In fact, always ask what other exchanges might be included. “Some 40% of our home swappers are open to sharing their cars with other members, while 20% of our members also share access to lifestyle services such as gym and club memberships, and ski passes,” says the site Love Home Swap, adding, “by opting to share these things that can add a great deal of expenditure to your holiday budget, you can make huge savings on your travels.”
HomeExchange, for one, also provides property insurance coverage of up to $1 million in the rare event there is major damage — and most comparable sites have their own offerings, but do ask in advance. It also can’t hurt to check with your own insurance provider, although technically you are simply hosting guests, not running a business, which should not impact your policy.
More sites to choose from
Love Home Swap starts at around $10 per month for membership. HomeExchange is $175 a year for unlimited stays. It has since launched HomeExchange Collection, for owners of “exceptional” homes. The annual fee is $1,000 and not all homes make the cut.
For the curious, most sites have a page dedicated to ways to make home-swapping travel as sustainable as possible.
Platforms such as Holiday Swap emit 66% less CO2 emissions than hotels because the listings overall equate to less energy, water and waste, the site says in a recent LinkedIn posting. For instance, with less cleaning, cooking and miniature hotel toiletries, staying in someone else’s home can cut down, though obviously not completely eliminate, resource use.
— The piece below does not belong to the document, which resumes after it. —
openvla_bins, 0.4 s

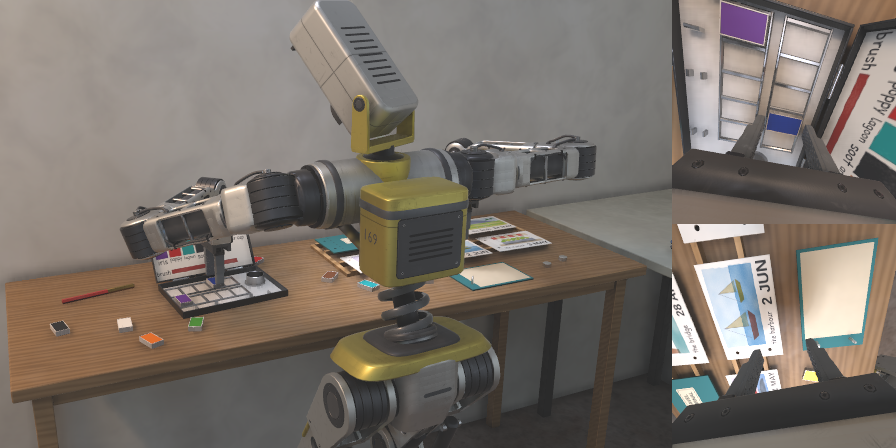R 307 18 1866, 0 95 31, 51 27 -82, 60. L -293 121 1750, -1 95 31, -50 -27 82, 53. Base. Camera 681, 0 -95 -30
Holiday Swap executives also suggest in their blog that more home swapping should mitigate over-development of under-capacity hotels. “And with fewer hotel developments, we can preserve more historic areas and natural resources,” they add.
Be mindful of…
Be sure you enter into swapping with your eyes wide open. People — strangers! — will be sleeping in your beds, using your internet, conversing with your neighbors. It’s OK to set guidelines, just be a fair and clear communicator.
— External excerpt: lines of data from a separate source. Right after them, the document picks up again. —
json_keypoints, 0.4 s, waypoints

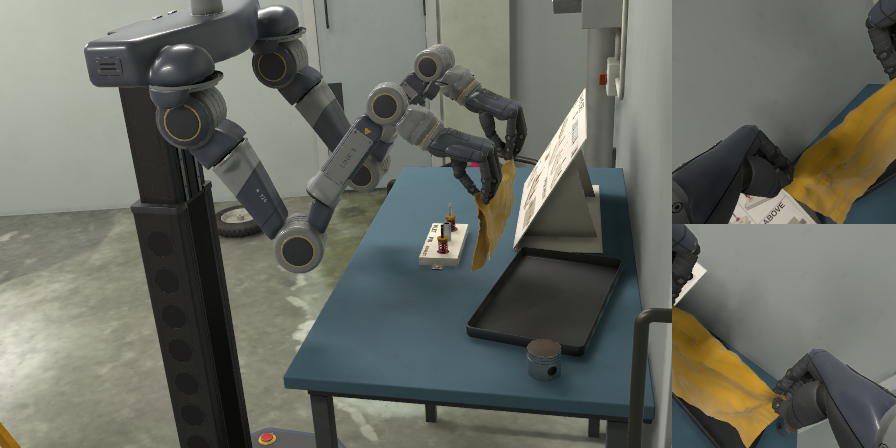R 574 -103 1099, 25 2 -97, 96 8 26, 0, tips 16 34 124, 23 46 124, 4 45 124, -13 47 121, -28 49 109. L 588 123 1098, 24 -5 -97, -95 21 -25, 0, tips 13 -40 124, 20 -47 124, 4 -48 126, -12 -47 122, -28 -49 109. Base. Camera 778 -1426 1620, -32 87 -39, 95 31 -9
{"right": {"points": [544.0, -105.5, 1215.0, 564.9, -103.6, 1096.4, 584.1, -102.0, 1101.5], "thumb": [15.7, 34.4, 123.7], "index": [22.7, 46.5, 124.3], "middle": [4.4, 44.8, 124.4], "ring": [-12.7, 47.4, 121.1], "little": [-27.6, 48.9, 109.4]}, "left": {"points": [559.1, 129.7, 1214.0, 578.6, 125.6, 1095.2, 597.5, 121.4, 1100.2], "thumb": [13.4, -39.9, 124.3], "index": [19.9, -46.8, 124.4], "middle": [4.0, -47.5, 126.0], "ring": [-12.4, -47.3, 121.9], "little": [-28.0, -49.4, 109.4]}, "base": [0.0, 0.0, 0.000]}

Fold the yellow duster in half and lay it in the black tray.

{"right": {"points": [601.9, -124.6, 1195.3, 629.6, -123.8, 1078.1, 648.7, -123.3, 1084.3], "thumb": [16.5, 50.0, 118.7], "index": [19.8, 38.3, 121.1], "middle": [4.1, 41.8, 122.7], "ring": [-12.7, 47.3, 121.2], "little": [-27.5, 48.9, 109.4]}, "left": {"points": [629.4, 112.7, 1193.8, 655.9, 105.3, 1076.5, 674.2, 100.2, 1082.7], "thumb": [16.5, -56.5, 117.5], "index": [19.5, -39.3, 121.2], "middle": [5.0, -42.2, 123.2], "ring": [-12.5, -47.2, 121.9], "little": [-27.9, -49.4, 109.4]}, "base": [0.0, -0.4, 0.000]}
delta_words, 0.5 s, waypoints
And don’t be sloppy. Personal papers, valuable jewelry, anything that could cause you a restless night, should be locked away. In homes that are large enough, swappers often designate at least one room as off limits. Store precious items there, and lock the door.
If you want to list your apartment or condominium on a home-exchange site, make sure you’ve cleared it with any landlords or building boards. A misunderstanding that ruins your guest’s stay could jeopardize the swapping relationships you hope to build.
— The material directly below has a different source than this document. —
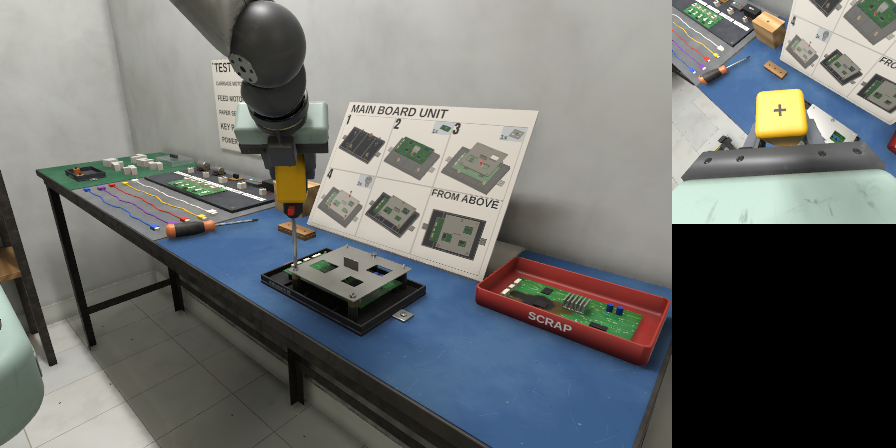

Editor’s note: The Upcycler column aims to help you make more with less, save or earn extra money, expand your creative side and shrink your carbon footprint.
Upcycling and the Buy Nothing movement involve reusing objects for practical or aesthetic purposes, or prolonging their usefulness and diverting them from a landfill. Our column also explores the benefits of repairing or upgrading more of what we already own; tapping potentially life-changing free or deeply discounted goods and services; and traveling in less expensive, intrusive and consumptive ways.
For certain, if we can “upcycle” more of our time, earnings and peace of mind, everything might feel brand new.